What type of antenna are used today for tower-aircraft comms? Are they directional or omni-directional?

What's the range of data rate (in kbps) that these antennas can provide?

Also, is there any safety issues related to power transmission between tower and aircraft? What's the power limit for this transmission? I know that the tower controls the plane until the cruising altitude and after that it hands it over to enroute. Before enroute takes control, how does the tower ensure that the transmit tower is not too high while ensuring it can still reach the plane?

  • 2
    $\begingroup$ The tower does not control until cruising altitude. Shortly after takeoff they are handed off to either a TRACON or an en route controller. TRACON can be located at the airport, but usually is not. $\endgroup$
    – TomMcW
    Commented May 3, 2018 at 5:58
  • $\begingroup$ Going the other direction, radio in the aircraft have decent output power. For example, the Avidyne IF540 GPS Moving Map/Nav/Com is spec'ed for: VHF COM Power Output 10 Watts nominal (12V power source) and Optional 16 Watt (for 28vdc installations only) $\endgroup$
    – CrossRoads
    Commented May 3, 2018 at 14:11

4 Answers 4


They are omni-directional: Anyone, in any direction, can hear the broadcast.

They are analog (non-digital), AM signals, so there are no bits, and thinking in terms of kbps or data-rate doesn't make sense.

These have similar transmission power to many AM radio stations. Do you have safety concerns about local AM radio stations that broadcast baseball games?

Finally, the tower does not "control" the airplane. The pilot on-board is the one in control. The tower may simply give traffic directions, such as what heading to take, or what altitude is appropriate.

  • 3
    $\begingroup$ "These have similar transmission power to many AM radio stations." Are you sure? I don't know about US, but broadcast radio stations tend to have quite high power outputs. A more apt comparison would probably be a cell phone, at least in terms of power output... $\endgroup$
    – user
    Commented May 3, 2018 at 11:28
  • $\begingroup$ "Although most car phones have a transmitter power of 3 watts, a handheld cell phone operates on about 0.75 to 1 watt of power." ... "Many cell phones have two signal strengths: 0.6 watts and 3 watts (for comparison, most CB radios transmit at 4 watts)." Power of a Cell Phone Transmitter - The Physics Factbook hypertextbook.com/facts/2006/EbruBek.shtml So personnal handheld phones would seem to be pretty lower power. The cell towers are likely higher power. $\endgroup$
    – CrossRoads
    Commented May 7, 2018 at 12:00
  • $\begingroup$ Cell Tower Power Output Although the FCC permits an effective radiated power (ERP) of up to 500 watts per channel (depending on the tower height), the majority of cellular or PCS cell sites in urban and suburban areas operate at an ERP of 100 watts per channel or less. Human Exposure to Radio Frequency Fields: Guidelines for Cellular Antenna Sites fcc.gov/consumers/guides/… $\endgroup$
    – CrossRoads
    Commented May 7, 2018 at 12:03

What type of antennas are used today for tower-aircraft comms? Are they directional or omni-directional?
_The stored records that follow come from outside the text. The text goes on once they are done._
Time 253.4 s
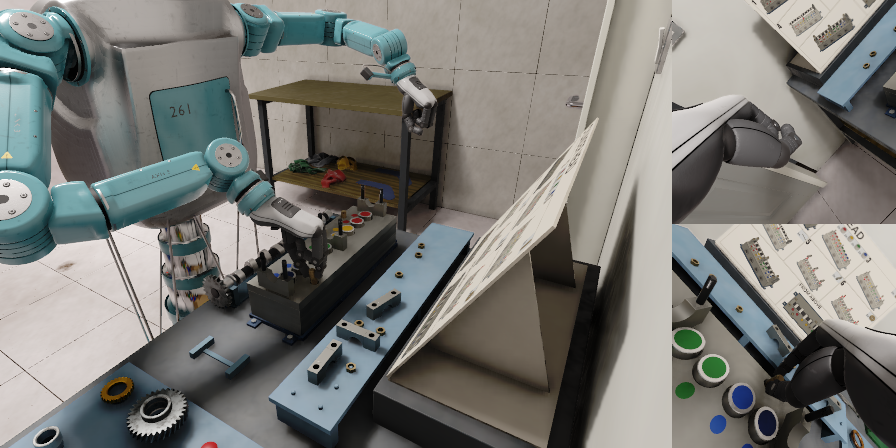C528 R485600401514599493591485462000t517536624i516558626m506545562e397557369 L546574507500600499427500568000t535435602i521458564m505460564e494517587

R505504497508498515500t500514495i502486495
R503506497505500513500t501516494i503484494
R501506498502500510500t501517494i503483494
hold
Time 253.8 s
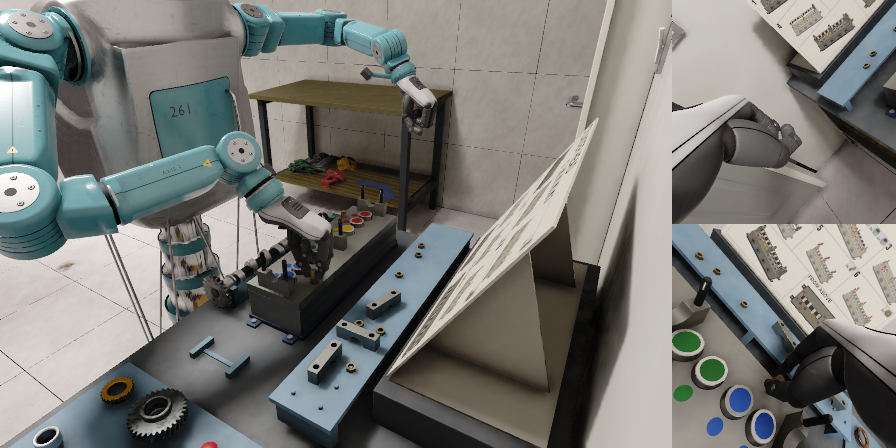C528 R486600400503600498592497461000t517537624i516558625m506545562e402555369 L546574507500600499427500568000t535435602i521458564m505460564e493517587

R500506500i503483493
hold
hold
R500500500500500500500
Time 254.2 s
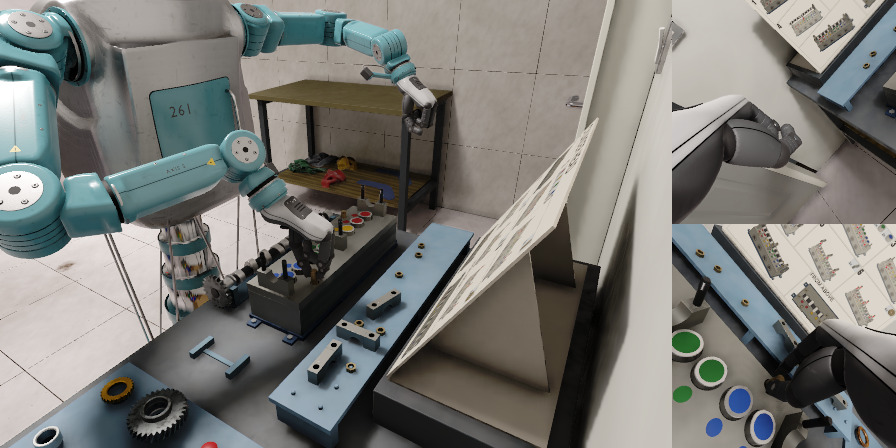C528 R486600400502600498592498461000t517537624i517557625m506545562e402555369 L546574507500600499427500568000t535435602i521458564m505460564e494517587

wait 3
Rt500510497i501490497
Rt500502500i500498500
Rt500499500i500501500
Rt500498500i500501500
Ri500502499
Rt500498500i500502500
The antennas are omni-directional however on the aircraft the mounting is important to maintain line of site and the FAA covers it in this AC. This is in reference to <12,500LB aircraft but the logic applies to all planes.

d. VHF Com 1 should be mounted on the top of the aircraft since this will provide the best unobstructed location. VHF Com 2 can also be mounted on the top, provided there is at least 1/2 wavelength (of the antenna operating frequency) distance available between antennas.

e. If Com 2 is mounted under the aircraft, a bent whip may be required to provide ground clearance. Bent whips may not provide the best performance because of proximity to the aircraft skin. Signal reflection and obstruction is more of a problem with such locations. Extension of the landing gear or flaps may also impact belly mounted antenna performance.

f. Antennas need to “see” with a direct lineof-site to the source. Antenna patterns can be disrupted by landing gear or vertical stabilizers, for example. When mounting antennas, try to locate them in areas where line-of-sight view is not obstructed.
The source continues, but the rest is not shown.